This is a cryptographic guarantee, not a policy. It holds regardless of who controls the storage system, as long as the stored ai_hash_sha256 is trusted.


What AELITIUM does not prove

The model actually produced the output

AELITIUM is not a model output capture system. It packs whatever JSON you give it. If the packing step is in a compromised process, the bundle will faithfully record the compromised output.

Mitigation: pack immediately after generation, in the same trust boundary as the model call. See INTEGRATION_PYTHON.md for fail-closed pipeline patterns.

The output is correct or safe

AELITIUM proves integrity, not quality. A tamper-evident record of a hallucination is still a hallucination.

Mitigation: combine AELITIUM with model evaluation and guardrails. These are orthogonal concerns.

The stored hash hasn't been substituted

If an attacker controls both the evidence bundle and the location where ai_hash_sha256 is stored, they can substitute a different valid bundle and hash consistently.

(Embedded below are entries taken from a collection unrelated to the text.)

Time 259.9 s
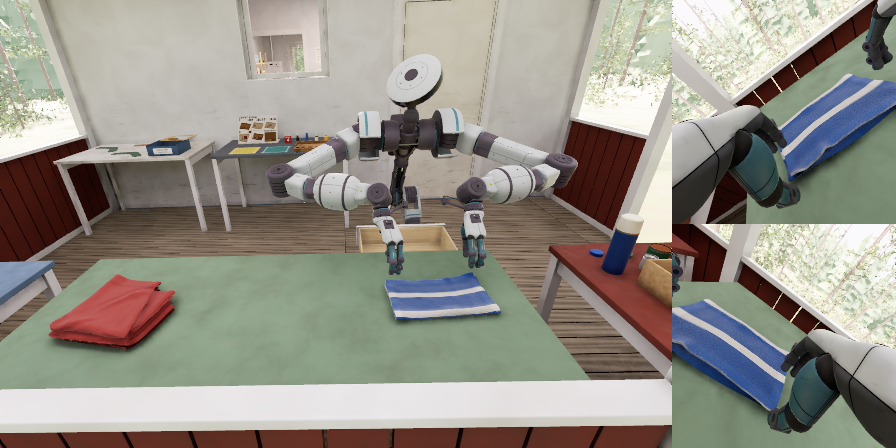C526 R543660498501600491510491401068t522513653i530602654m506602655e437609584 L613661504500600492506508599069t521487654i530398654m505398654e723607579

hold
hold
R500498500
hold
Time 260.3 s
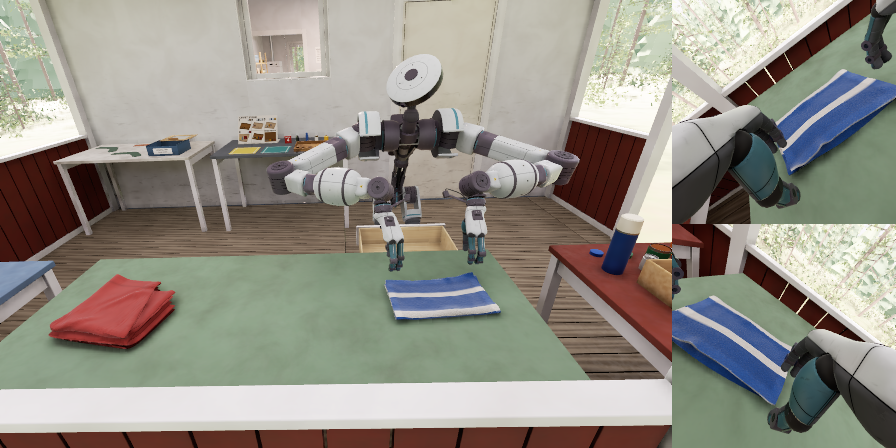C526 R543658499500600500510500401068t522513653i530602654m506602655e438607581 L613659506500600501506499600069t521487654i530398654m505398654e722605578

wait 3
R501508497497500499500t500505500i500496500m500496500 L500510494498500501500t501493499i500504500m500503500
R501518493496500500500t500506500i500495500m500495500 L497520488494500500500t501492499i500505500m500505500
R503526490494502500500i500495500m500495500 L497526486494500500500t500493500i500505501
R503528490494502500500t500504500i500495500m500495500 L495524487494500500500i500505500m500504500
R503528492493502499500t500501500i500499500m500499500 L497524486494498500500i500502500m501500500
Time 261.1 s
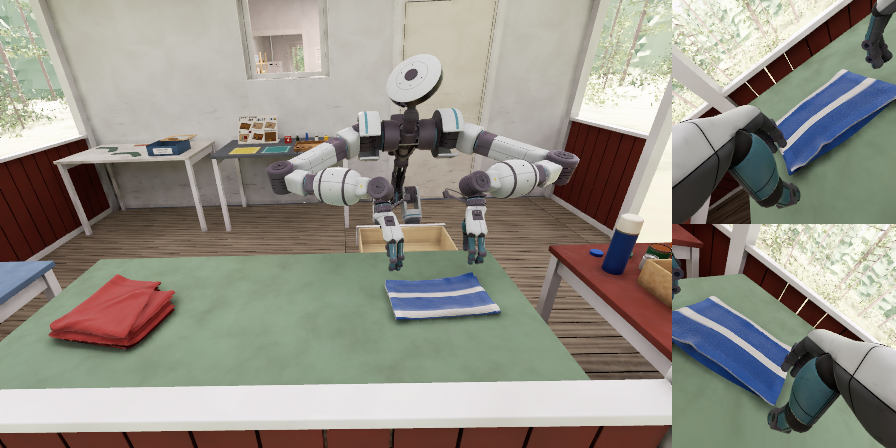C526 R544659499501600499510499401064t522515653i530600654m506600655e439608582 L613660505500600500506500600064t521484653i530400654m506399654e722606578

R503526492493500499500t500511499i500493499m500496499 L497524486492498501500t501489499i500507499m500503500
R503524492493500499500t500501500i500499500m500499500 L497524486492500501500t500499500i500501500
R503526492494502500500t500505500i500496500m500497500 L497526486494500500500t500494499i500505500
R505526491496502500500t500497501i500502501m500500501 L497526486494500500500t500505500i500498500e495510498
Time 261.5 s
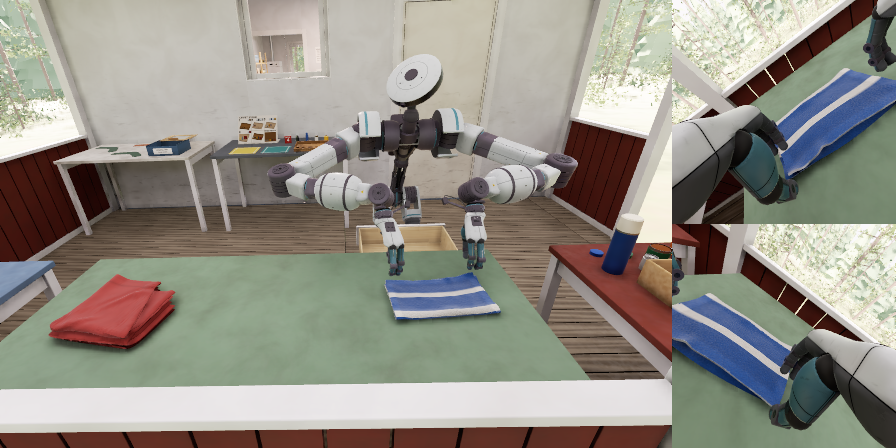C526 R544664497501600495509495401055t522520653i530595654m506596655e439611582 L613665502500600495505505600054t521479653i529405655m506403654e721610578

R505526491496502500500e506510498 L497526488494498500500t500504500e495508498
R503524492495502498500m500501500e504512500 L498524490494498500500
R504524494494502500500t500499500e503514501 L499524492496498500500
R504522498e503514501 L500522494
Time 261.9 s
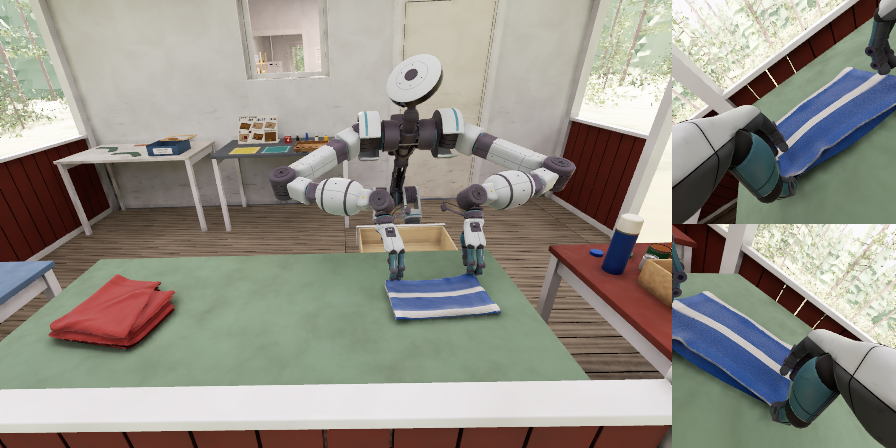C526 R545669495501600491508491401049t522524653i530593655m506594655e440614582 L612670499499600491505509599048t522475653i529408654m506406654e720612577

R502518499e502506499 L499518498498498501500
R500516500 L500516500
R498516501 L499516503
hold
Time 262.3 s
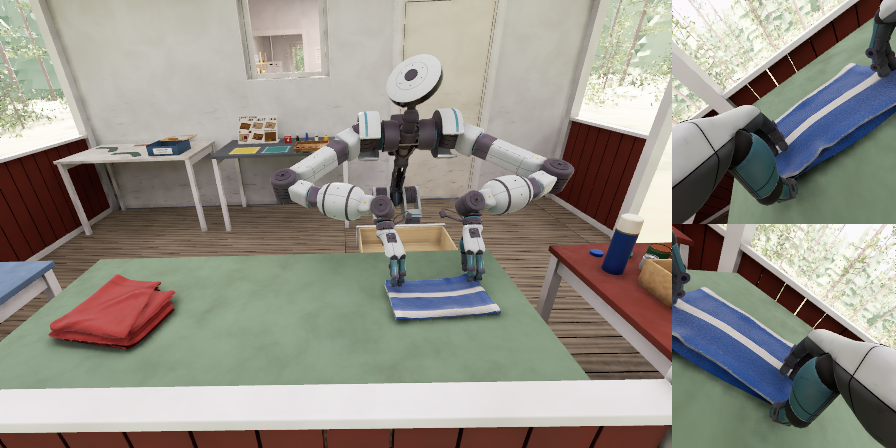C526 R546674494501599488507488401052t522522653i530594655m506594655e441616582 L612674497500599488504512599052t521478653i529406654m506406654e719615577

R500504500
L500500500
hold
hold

Mitigation: store hashes in a system the attacker cannot modify — a separate append-only database, an immutable log, or a signed receipt from a P3 authority (see below).


Levels of provenance

Level What it provides How
Hash only (P2) Tamper-evidence, given a trusted stored hash aelitium pack + store hash in separate DB
Authority receipt (P3) Tamper-evidence + timestamp attestation by a signing authority POST /v1/signreceipt_v1 with Ed25519 signature
Hardware attestation (future) Binding to a specific execution environment TEE / HSM / remote attestation

Each level answers a stronger question:

  • P2: "Has this output been modified since it was packed?"
  • P3: "Did a trusted authority see this hash at this time?"
  • Hardware: "Was this output produced in this specific environment?"

Integrity vs completeness

These are different properties:

  • Integrity: packed evidence has not been altered after packing. AELITIUM provides this.
  • Completeness: all events that should have been captured were captured. AELITIUM does not provide this.

If a logging agent selectively omits events before they reach the capture layer, no cryptographic mechanism can detect the omission — there is nothing to hash. This is a well-known property of tamper-evident logs in distributed systems: proving nothing was omitted is harder than proving nothing was altered.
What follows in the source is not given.